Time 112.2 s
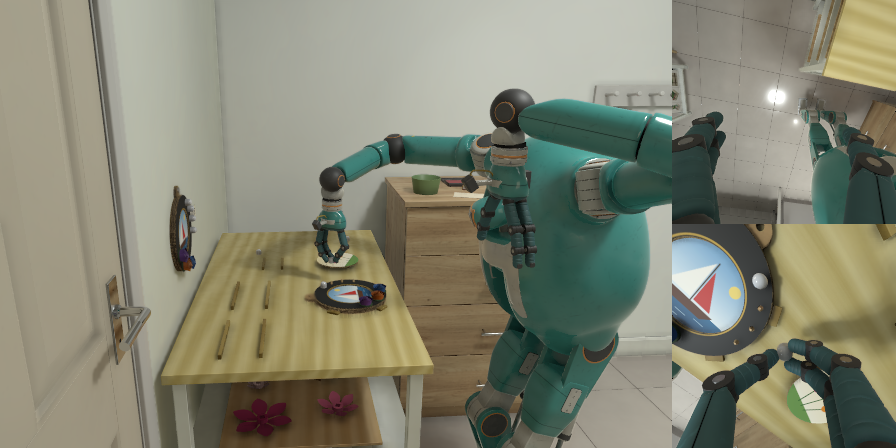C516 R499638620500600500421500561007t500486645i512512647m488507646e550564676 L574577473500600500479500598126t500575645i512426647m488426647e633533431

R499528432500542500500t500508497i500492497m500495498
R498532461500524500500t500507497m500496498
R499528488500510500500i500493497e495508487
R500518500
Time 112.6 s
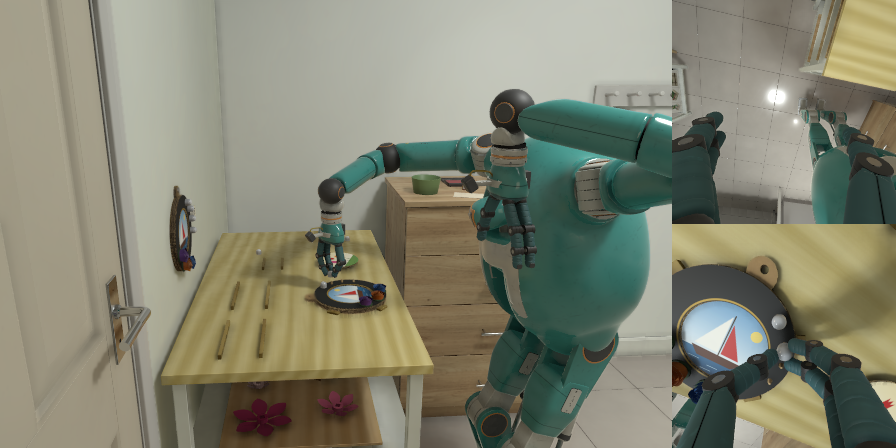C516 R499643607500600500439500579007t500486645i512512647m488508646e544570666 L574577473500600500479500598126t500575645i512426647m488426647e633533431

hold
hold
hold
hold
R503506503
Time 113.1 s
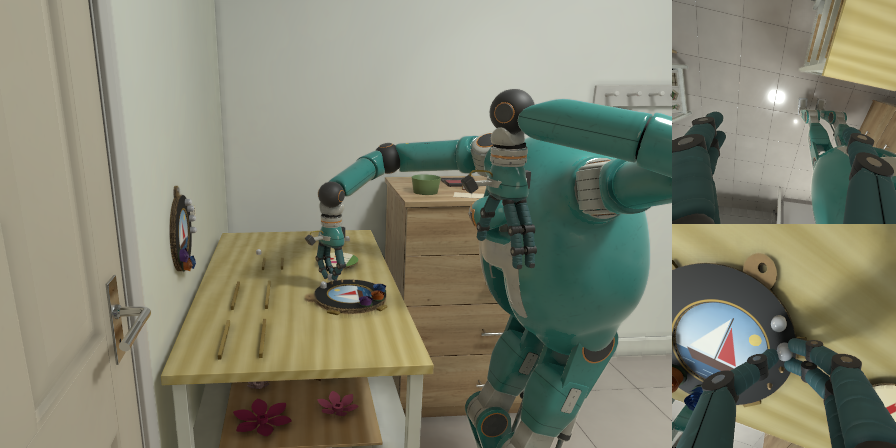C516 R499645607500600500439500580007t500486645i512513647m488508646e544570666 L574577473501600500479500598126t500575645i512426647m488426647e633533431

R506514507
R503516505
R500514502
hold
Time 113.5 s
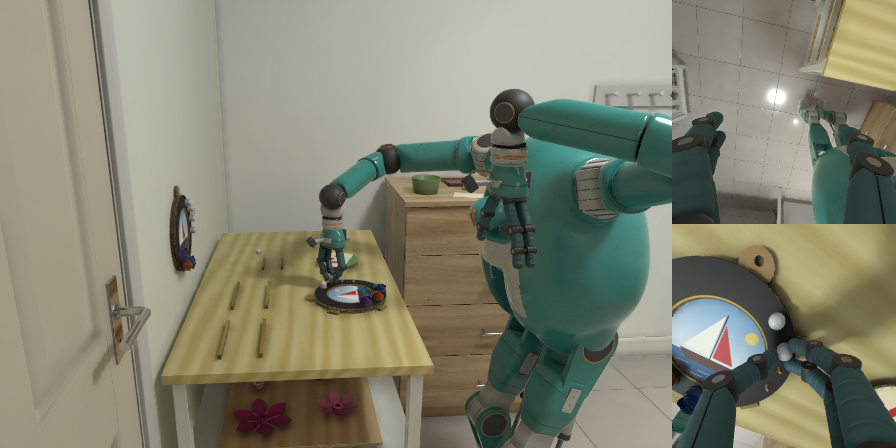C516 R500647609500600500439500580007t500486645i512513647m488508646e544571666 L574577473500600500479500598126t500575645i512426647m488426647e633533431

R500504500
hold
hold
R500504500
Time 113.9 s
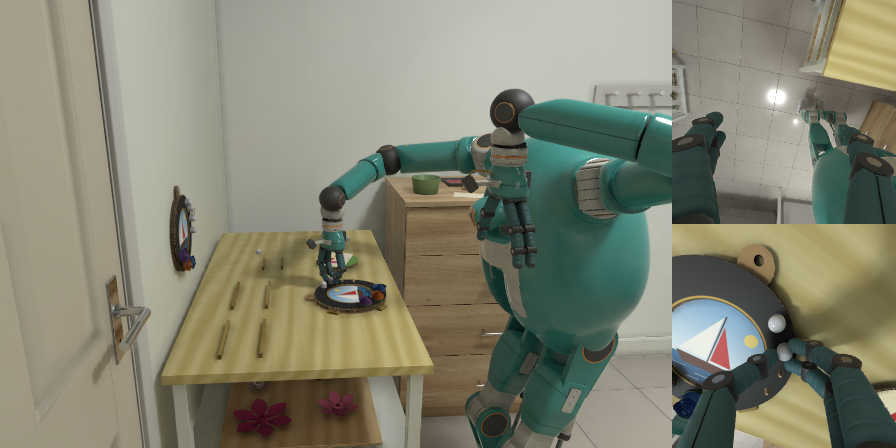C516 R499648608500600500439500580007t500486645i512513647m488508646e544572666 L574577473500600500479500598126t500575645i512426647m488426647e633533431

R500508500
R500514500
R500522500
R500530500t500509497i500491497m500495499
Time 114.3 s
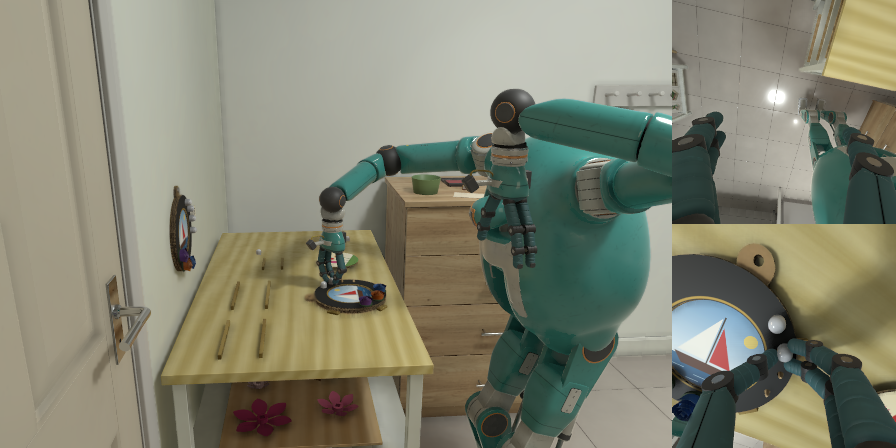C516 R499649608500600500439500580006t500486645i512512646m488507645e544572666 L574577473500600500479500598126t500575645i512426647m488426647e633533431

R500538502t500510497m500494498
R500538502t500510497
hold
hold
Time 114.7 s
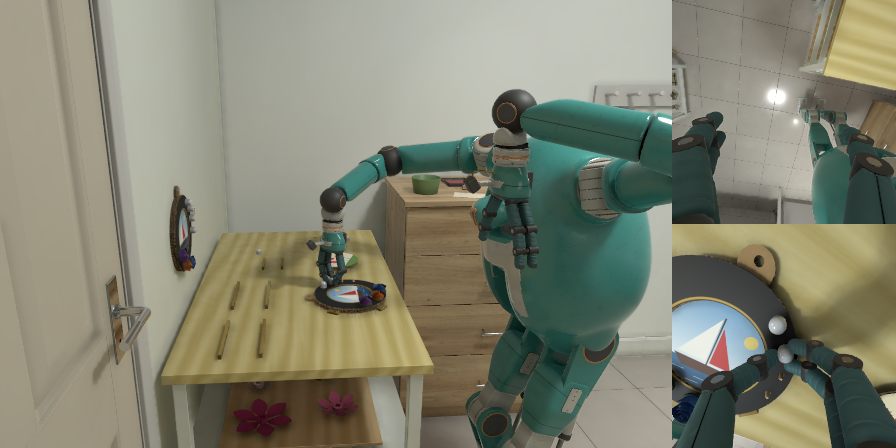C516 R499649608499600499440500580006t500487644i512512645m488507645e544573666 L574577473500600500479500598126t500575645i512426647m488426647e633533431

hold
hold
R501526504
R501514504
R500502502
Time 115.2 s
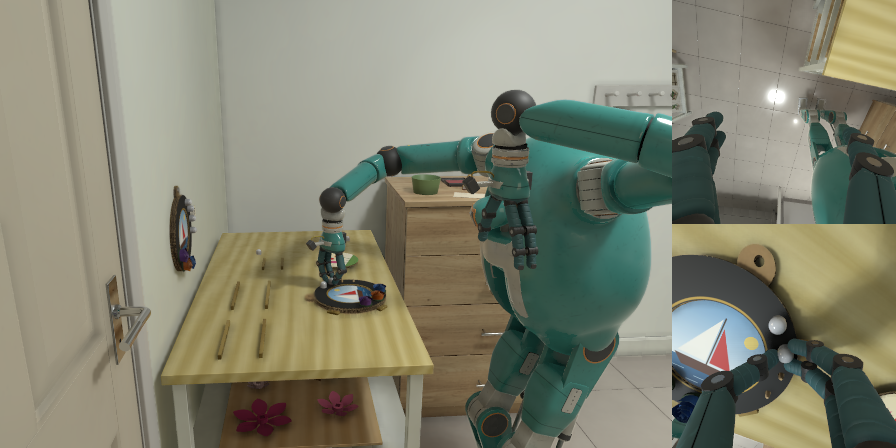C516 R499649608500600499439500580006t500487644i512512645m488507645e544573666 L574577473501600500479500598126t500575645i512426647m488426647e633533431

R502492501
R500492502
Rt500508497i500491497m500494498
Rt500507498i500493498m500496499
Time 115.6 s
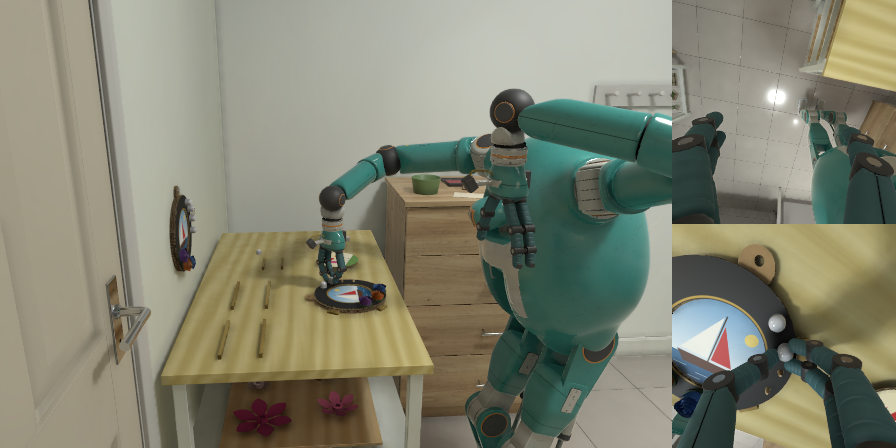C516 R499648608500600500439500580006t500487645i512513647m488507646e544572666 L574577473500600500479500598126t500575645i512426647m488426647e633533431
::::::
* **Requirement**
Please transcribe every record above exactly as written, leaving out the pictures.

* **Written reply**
Time 112.2 s
C516 R499638620500600500421500561007t500486645i512512647m488507646e550564676 L574577473500600500479500598126t500575645i512426647m488426647e633533431

R499528432500542500500t500508497i500492497m500495498
R498532461500524500500t500507497m500496498
R499528488500510500500i500493497e495508487
R500518500
Time 112.6 s
C516 R499643607500600500439500579007t500486645i512512647m488508646e544570666 L574577473500600500479500598126t500575645i512426647m488426647e633533431

hold
hold
hold
hold
R503506503
Time 113.1 s
C516 R499645607500600500439500580007t500486645i512513647m488508646e544570666 L574577473501600500479500598126t500575645i512426647m488426647e633533431

R506514507
R503516505
R500514502
hold
Time 113.5 s
C516 R500647609500600500439500580007t500486645i512513647m488508646e544571666 L574577473500600500479500598126t500575645i512426647m488426647e633533431

R500504500
hold
hold
R500504500
Time 113.9 s
C516 R499648608500600500439500580007t500486645i512513647m488508646e544572666 L574577473500600500479500598126t500575645i512426647m488426647e633533431

R500508500
R500514500
R500522500
R500530500t500509497i500491497m500495499
Time 114.3 s
C516 R499649608500600500439500580006t500486645i512512646m488507645e544572666 L574577473500600500479500598126t500575645i512426647m488426647e633533431

R500538502t500510497m500494498
R500538502t500510497
hold
hold
Time 114.7 s
C516 R499649608499600499440500580006t500487644i512512645m488507645e544573666 L574577473500600500479500598126t500575645i512426647m488426647e633533431

hold
hold
R501526504
R501514504
R500502502
Time 115.2 s
C516 R499649608500600499439500580006t500487644i512512645m488507645e544573666 L574577473501600500479500598126t500575645i512426647m488426647e633533431

R502492501
R500492502
Rt500508497i500491497m500494498
Rt500507498i500493498m500496499
Time 115.6 s
C516 R499648608500600500439500580006t500487645i512513647m488507646e544572666 L574577473500600500479500598126t500575645i512426647m488426647e633533431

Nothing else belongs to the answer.